The aforesaid features equally apply to the contentions urged on behalf of the claimants as regards the rate of interest. The Tribunal had awarded interest at the rate of 12% p.a. but the same had been too high a rate in comparison to what is ordinarily envisaged in these matters. The High Court, after making a substantial enhancement in the award amount, modified the interest component at a reasonable rate of 7.5% p.a. and we find no reason to allow the interest in this matter at any rate higher than that allowed by High Court." 17. The Apex Court in AIR 2021 SC 3301 , Lakkamma & others. The Regional Manager M/S United India Insurance Co.

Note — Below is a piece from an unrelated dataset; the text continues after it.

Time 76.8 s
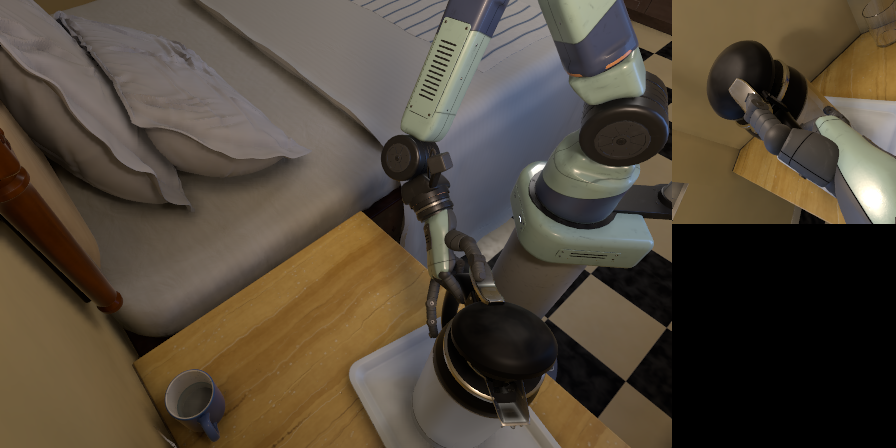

Ltd & another has accepted the submission of the insurance company that for a period when the appeal is belated, interest shall not be paid. This Court will adopt the similar mode from the date of the judgment till the cross objection is filed. The delay is condoned, interest be not granted. 18. In view of the above, the appeal is partly allowed. Judgment and decree passed by the Tribunal shall stand modified to the aforesaid extent. The respondent-Insurance Company shall deposit the amount along with additional amount within a period of 12 weeks from today with interest at the rate of 7.5% from the date of filing of the claim petition till the amount is deposited. The amount already deposited be deducted from the amount to be deposited. 19. The Appeal and the Cross objection are allowed in light of the latest decisions of the Apex Court. . 20. Record be sent back to court below forthwith, if any. 21. This Court is thankful to Shri Rajiv Chaddha and Shri S.D. Ojha, learned counsels for the parties for ably assisted the Court.